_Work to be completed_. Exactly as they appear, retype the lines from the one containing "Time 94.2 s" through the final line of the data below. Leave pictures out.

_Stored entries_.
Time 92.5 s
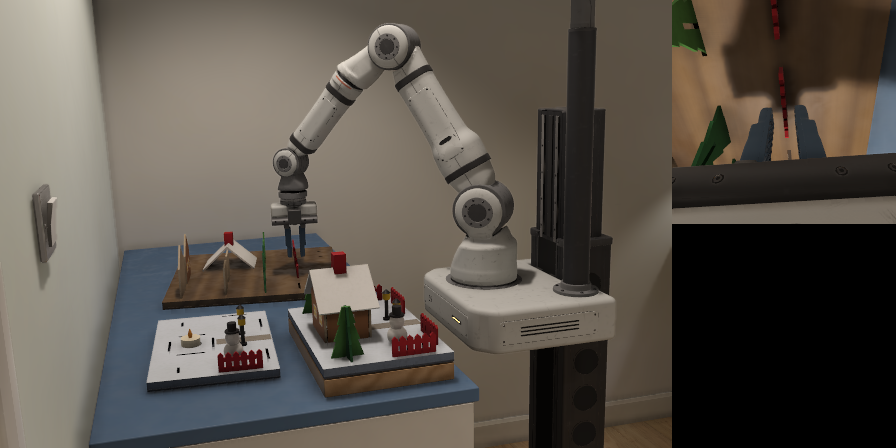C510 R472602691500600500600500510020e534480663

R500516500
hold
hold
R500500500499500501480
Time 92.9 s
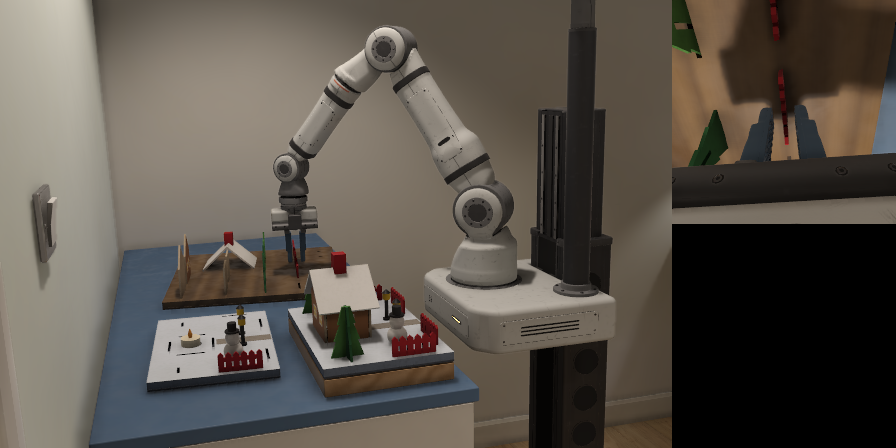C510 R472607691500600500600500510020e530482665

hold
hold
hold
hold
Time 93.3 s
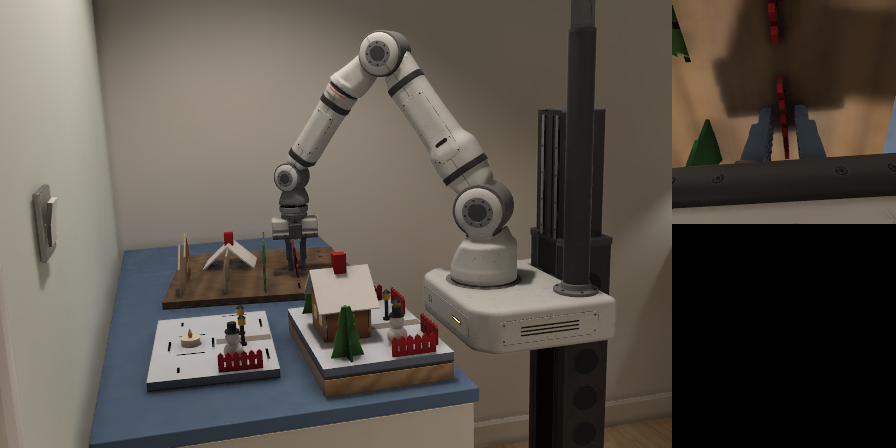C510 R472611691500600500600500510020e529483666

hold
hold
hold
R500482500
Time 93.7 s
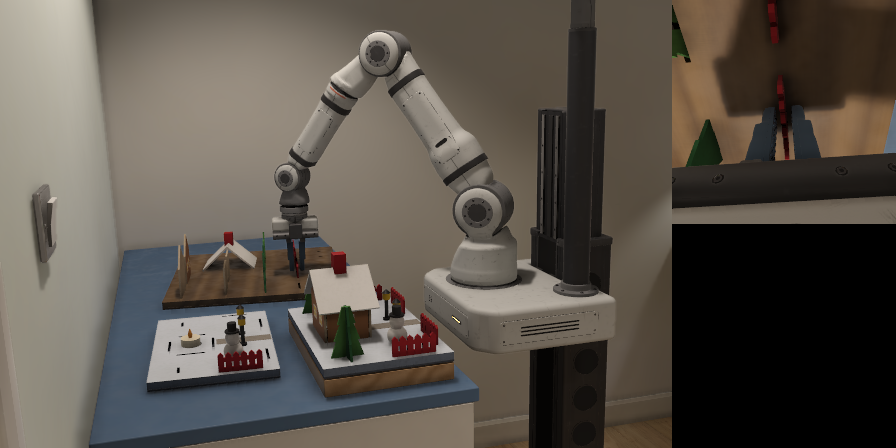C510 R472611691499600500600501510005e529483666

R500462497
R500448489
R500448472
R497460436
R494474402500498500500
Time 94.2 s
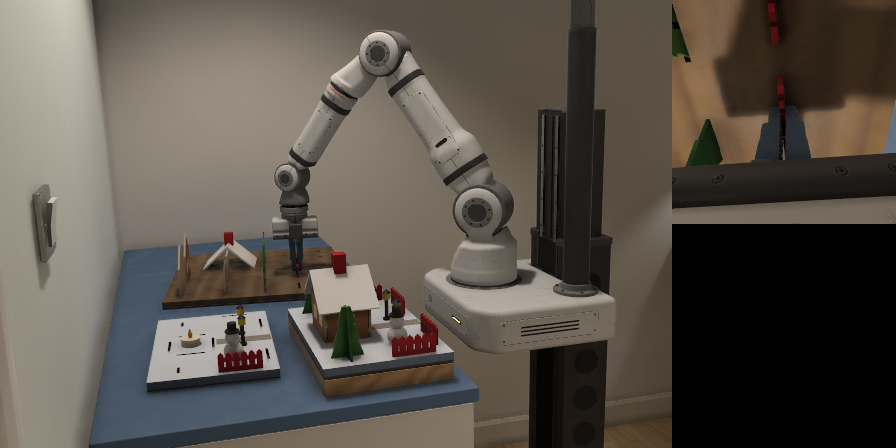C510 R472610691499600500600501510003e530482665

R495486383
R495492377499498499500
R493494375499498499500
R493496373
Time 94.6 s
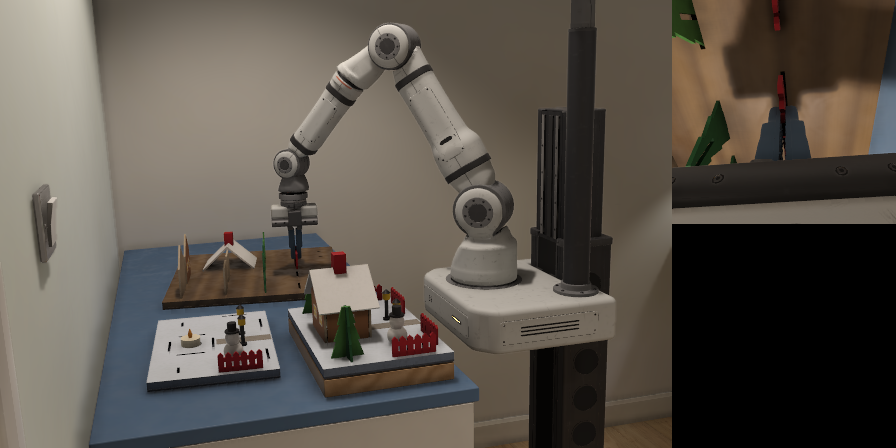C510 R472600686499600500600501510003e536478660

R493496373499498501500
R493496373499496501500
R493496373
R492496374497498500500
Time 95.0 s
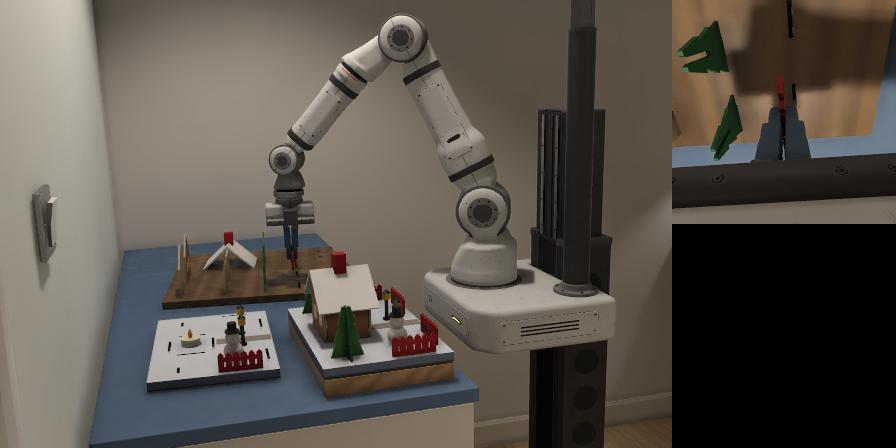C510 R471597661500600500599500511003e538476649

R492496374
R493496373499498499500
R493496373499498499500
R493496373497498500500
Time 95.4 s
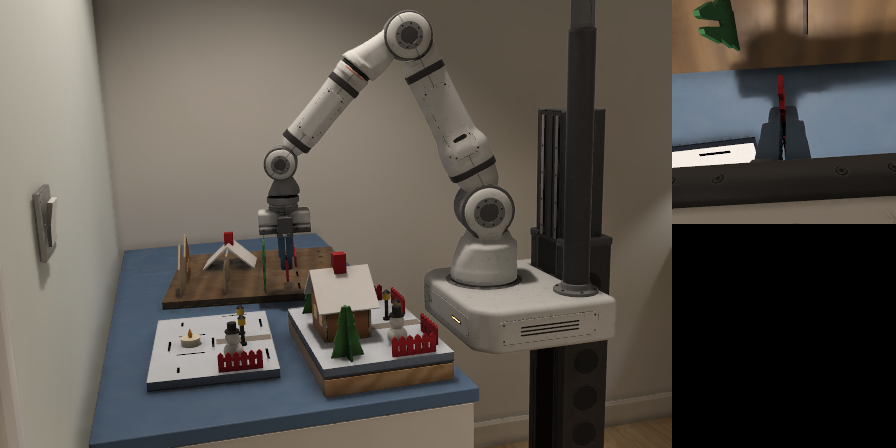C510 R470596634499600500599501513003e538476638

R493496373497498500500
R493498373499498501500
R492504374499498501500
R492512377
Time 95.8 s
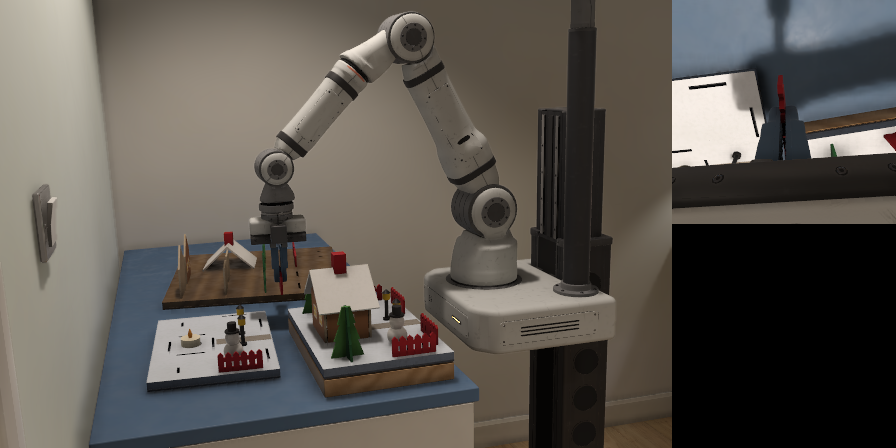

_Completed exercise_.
Time 94.2 s
C510 R472610691499600500600501510003e530482665

R495486383
R495492377499498499500
R493494375499498499500
R493496373
Time 94.6 s
C510 R472600686499600500600501510003e536478660

R493496373499498501500
R493496373499496501500
R493496373
R492496374497498500500
Time 95.0 s
C510 R471597661500600500599500511003e538476649

R492496374
R493496373499498499500
R493496373499498499500
R493496373497498500500
Time 95.4 s
C510 R470596634499600500599501513003e538476638

R493496373497498500500
R493498373499498501500
R492504374499498501500
R492512377
Time 95.8 s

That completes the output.